Le site internet du DHS est très souvent consulté et rend déjà des services inestimables aux chercheurs. Hélas, ce site ne nous livre que les textes des articles et ne rend donc pas pleine justice à la cathédrale de papier. Car, de même que les églises moyenâgeuses étaient ornées de fresques colorées, la cathédrale de papier est richement décorée. L’illustration de l’ouvrage est, à proprement parler, extraordinaire. Elle est abondante et de qualité.

Les spécialistes ont largement puisé à toutes les sources pour la réaliser : plans anciens, représentations picturales des villes et des campagnes à différentes époques, affiches, photographies d’usines ou d’ateliers. Ils ont reproduit des documents variés, des lettres autographes, des caricatures ou la fiche mensuelle d’un chômeur. Les Genevois découvriront avec intérêt les premières bandes dessinées, celle de Toepfer, les Tessinois un autographe de Botta, ou le poignant ex voto envoyé en 1856 à la Madona de Sasso de Locarno par des émigrants vers l’Australie, sauvés d’une forte tempête.

Les illustrateurs n’en sont pas restés à la simple reproduction. Ils ont produit de très nombreux documents du plus haut intérêt: cartes nombreuses, schémas explicatifs des systèmes de gouvernement des villes et des cantons de l’Ancien Régime, par exemple. Les Genevois admireront le schéma expliquant la structure de leur gouvernement à la fin de l’Ancien Régime.
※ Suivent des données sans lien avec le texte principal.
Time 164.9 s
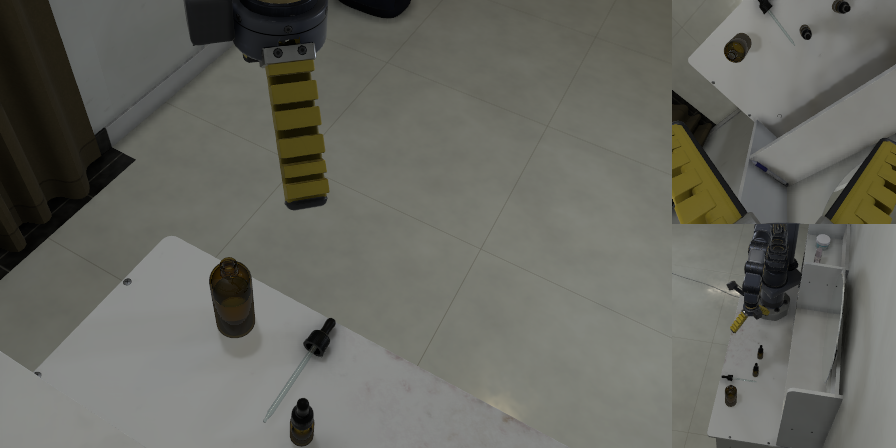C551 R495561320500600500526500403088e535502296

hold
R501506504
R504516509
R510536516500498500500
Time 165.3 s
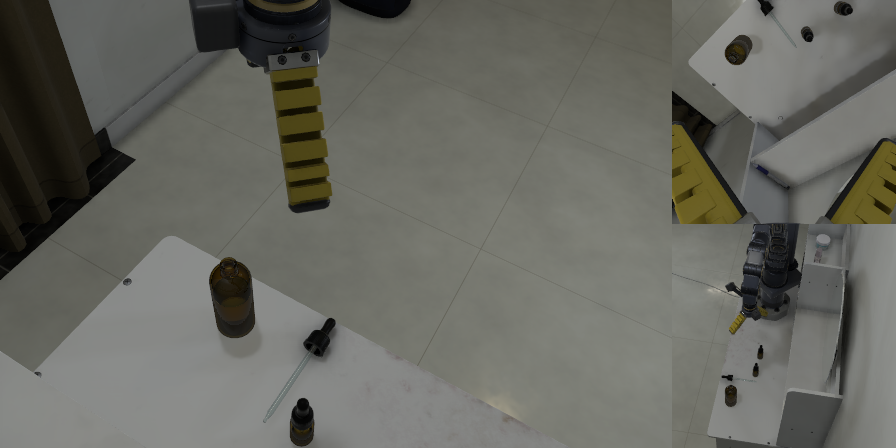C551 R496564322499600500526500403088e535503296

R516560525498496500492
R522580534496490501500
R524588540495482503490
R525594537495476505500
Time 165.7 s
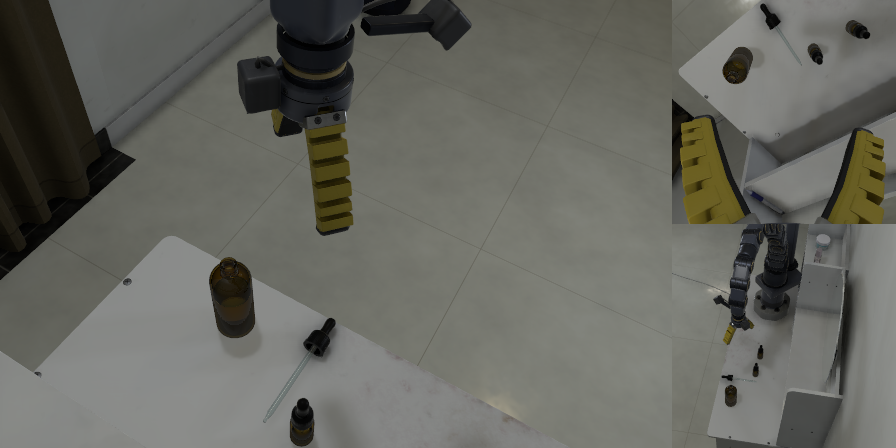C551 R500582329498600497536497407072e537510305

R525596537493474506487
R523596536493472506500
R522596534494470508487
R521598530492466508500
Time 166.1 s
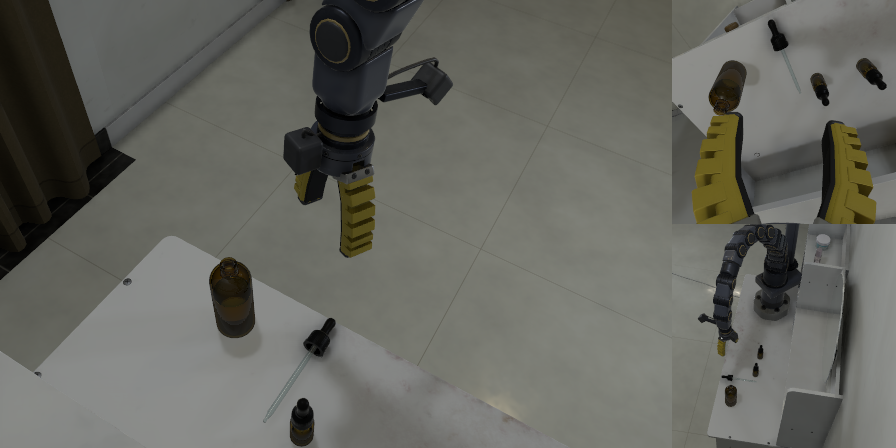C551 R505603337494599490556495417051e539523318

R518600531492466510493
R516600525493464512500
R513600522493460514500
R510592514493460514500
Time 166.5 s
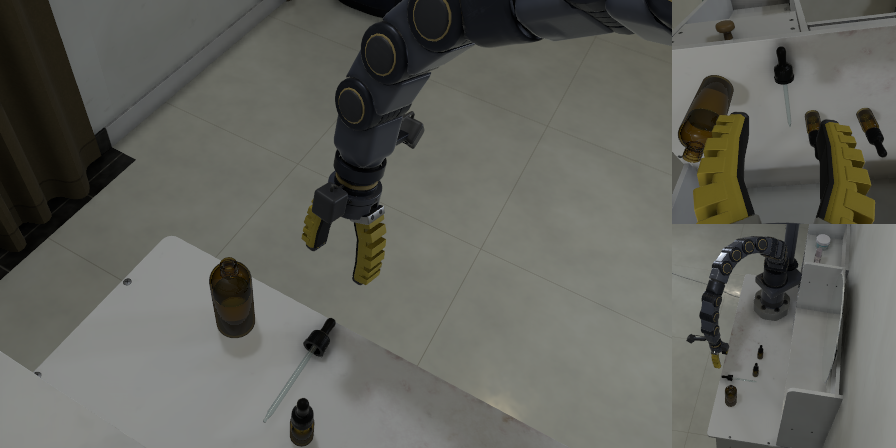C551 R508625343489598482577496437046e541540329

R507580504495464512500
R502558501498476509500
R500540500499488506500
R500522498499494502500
Ceux d’entre nous que l’histoire économique intéresse feront leur miel des tableaux expliquant les assolements, les jachères ou la balance commerciale de la Suisse de 1886 à 1899.
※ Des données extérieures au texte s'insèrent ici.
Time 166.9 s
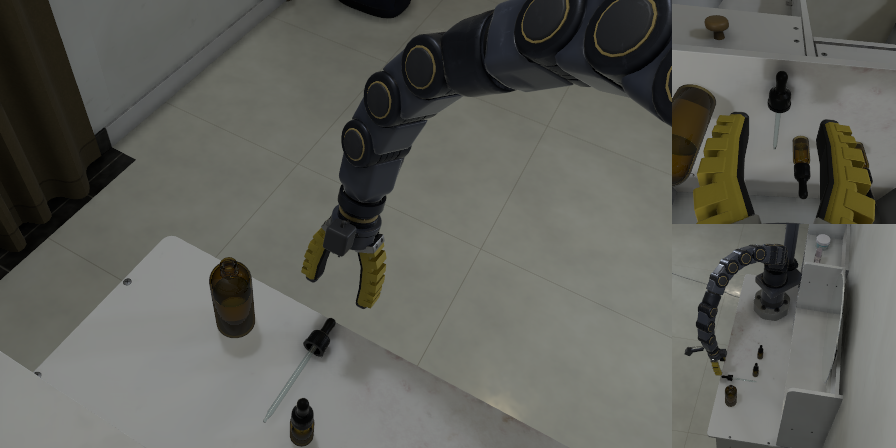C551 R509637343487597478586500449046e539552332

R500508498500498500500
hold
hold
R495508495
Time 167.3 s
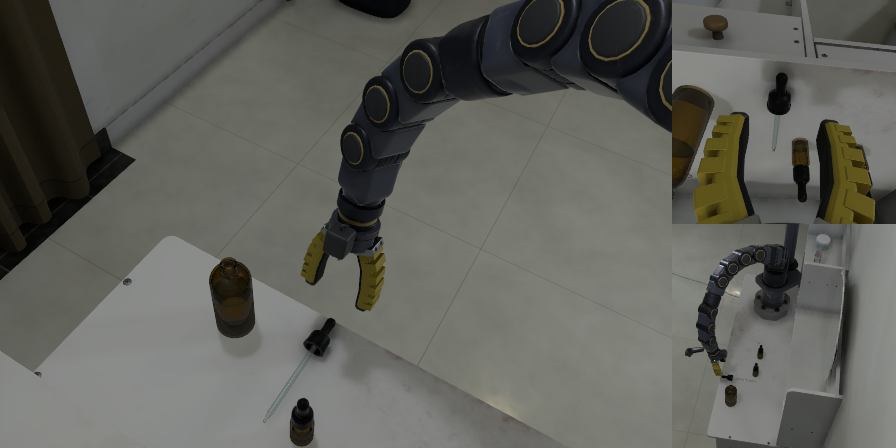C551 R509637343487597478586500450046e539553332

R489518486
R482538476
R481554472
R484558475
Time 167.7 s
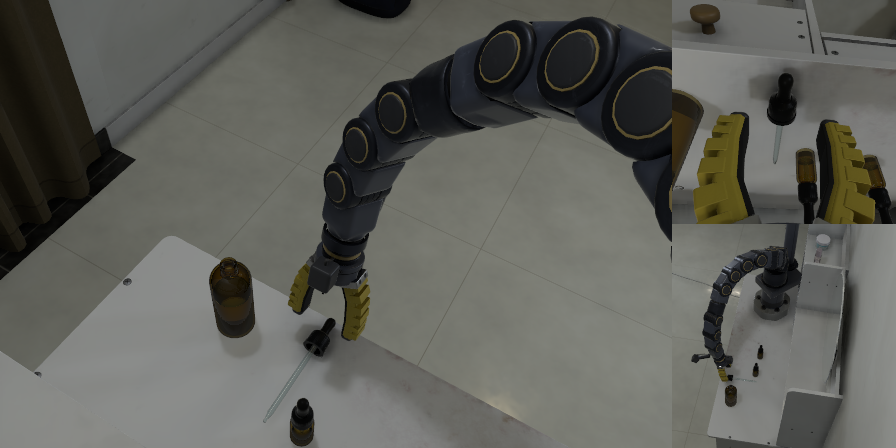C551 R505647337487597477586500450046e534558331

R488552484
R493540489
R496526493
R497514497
Une œuvre d’une grande richesse

Pour prendre conscience de la richesse de notre cathédrale de papier, il faut en feuilleter les volumes. Ce n’est pas perdre son temps que de se rendre dans une bibliothèque qui en possède une série et de les consulter. J’ai la chance de posséder l’édition française et je fais parfois une amusante expérience. Je montre l’un des tomes à mes amis et ils ont bien de la peine à s’en extraire. Feuilleter un volume, comme je le fais souvent, c’est s’embarquer pour un voyage à rebondissements multiples dans le passé.

Le dictionnaire est un incomparable instrument de recherche pour qui s’intéresse à l’histoire religieuse de la Suisse. Le découpage de l’ouvrage permet de très nombreuses entrées à ce sujet. Citons pour ce qui concerne l’histoire des réformés, les biographies de Calvin et de Zwingli et les excellents articles consacrés au calvinisme et au zwinglianisme qui proposent un état de la question complet sur la vie parfois difficile du protestantisme réformé en Suisse.

L’archivage informatique pose déjà aujourd’hui de lourds problèmes. Les fichiers doivent sans cesse être remis à jour, ils peuvent au cours du temps être hackerisés, modifiés ou effacés. Ils sont perpétuellement menacés. Le papier paradoxalement est plus sûr que la toile.

C’est pourquoi, en 30 ans, sous la direction d’un maître architecte, encadrés par de très nombreux contremaîtres et spécialistes de divers arts et métiers, 2’500 ouvriers ont édifié cette superbe cathédrale de papier qu’est le «Dictionnaire historique de la Suisse». Elle bravera les siècles, et tant qu’il y aura des Suisses, témoignera du savoir-faire de ses bâtisseurs. La visite de cet édifice est un enchantement, elle réserve de merveilleuses surprises. Laissez-vous tenter.